Sanya Kaunkid; Apinan Aurasopon

doi:10.18006/2023.11(5).845.853

Authors

Sanya Kaunkid Department of Engineering and Technology, Faculty of Science and Technology Nakhon PathomRajabhat University, Nakhon Pathom, Thailand, 73000 https://orcid.org/0000-0003-0918-1402
Apinan Aurasopon Faculty of Engineering, Mahasarakham University, Mahasakham, Thailand, 44150 https://orcid.org/0000-0002-4898-303X

DOI:

https://doi.org/10.18006/2023.11(5).845.853

Keywords:

Drip irrigation system, Fertilization, Time based irrigation, IoT, Tomato yield

Abstract

The optimal management of irrigation and fertilization is crucial for maximizing the yield and quality of tomatoes grown in greenhouses. To address this challenge, this study aimed to develop and implement a solar-powered Internet of Things (IoT) based drip irrigation system for tomato cultivation in plastic roof net houses.
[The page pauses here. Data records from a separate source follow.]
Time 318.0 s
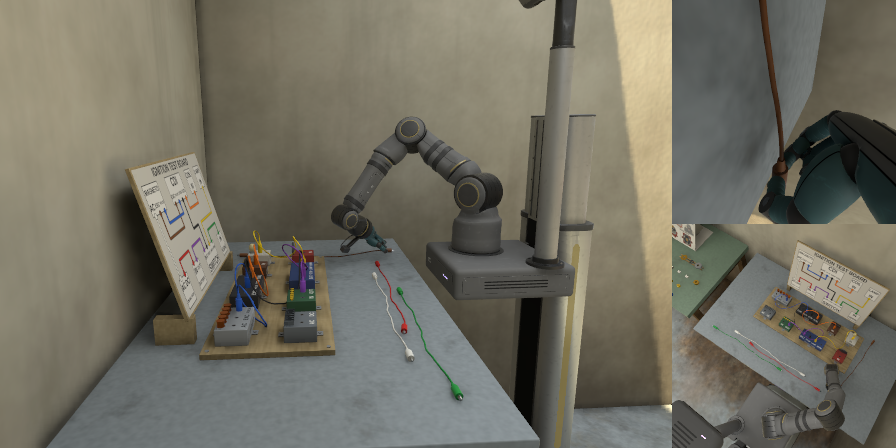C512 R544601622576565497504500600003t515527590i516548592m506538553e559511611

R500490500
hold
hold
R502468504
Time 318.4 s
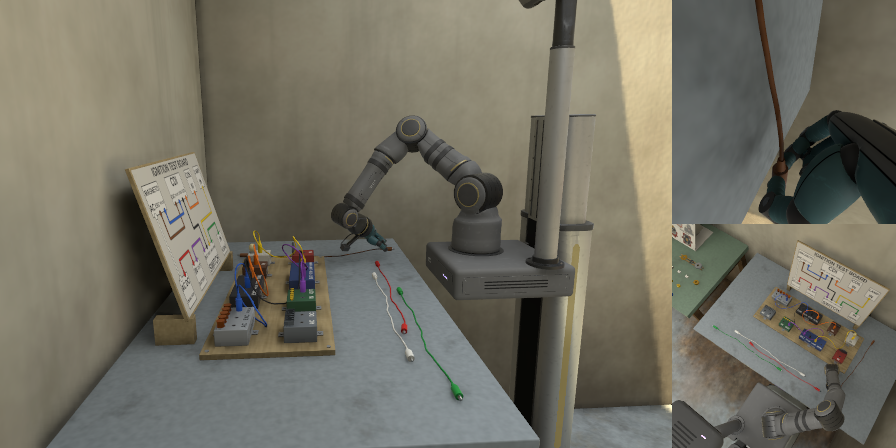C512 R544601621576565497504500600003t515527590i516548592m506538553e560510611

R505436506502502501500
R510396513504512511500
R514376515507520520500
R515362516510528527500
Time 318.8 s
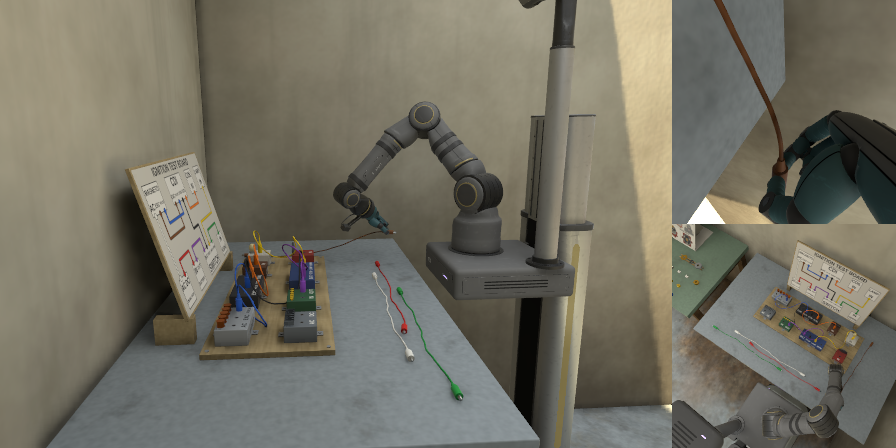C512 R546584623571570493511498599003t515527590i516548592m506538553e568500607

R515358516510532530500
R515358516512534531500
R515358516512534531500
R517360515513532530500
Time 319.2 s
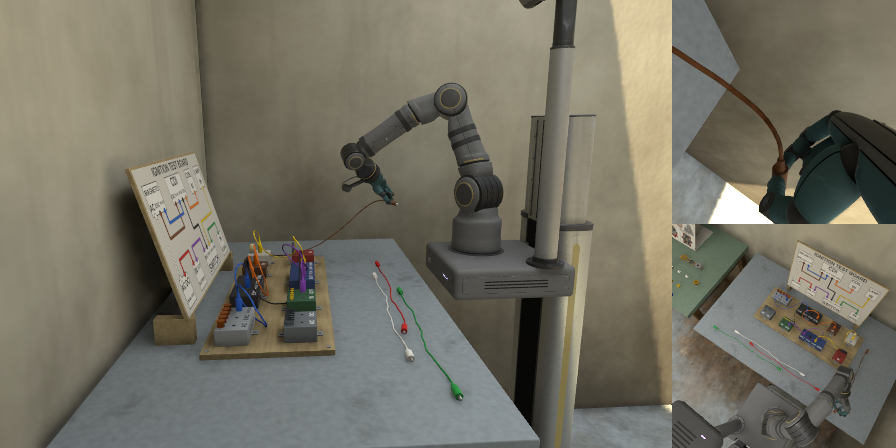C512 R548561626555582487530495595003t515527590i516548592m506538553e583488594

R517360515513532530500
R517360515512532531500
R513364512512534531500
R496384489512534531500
Additionally, the study evaluated the effects of water and fertilizer frequency on tomato yield and quality. The experiment was designed with 2 irrigation frequencies (1 time in a day and 1 time in 2 days) and 3 fertilizer frequencies (1 time in 2, 4, and 6 days), with 4 replicates of the tomato variety CH154. The results showed that the solar-powered IoT-based drip irrigation system was efficient, precise in water and fertilizer control, and inexpensive to install and maintain. This allows for real-time monitoring of water flow rate, flow sensor status, treatment status, and electrical parameters on the Node-Red dashboard. Irrigation frequency had a significant impact (p < 0.05) on fruit number, weight, and length per plant, with 1-day irrigation resulting in a higher yield than 2-day irrigation. No significant interaction effect was found between irrigation and fertilizer frequency on tomato yield or quality. In conclusion, the solar-powered IoT-based drip irrigation system demonstrated precise control over water and fertilizer, proving its efficiency and cost-effectiveness. Real-time monitoring capabilities and the observed impact of irrigation frequency underscore its potential for enhancing tomato cultivation in greenhouses, offering a valuable contribution to sustainable and technology-driven agricultural practices.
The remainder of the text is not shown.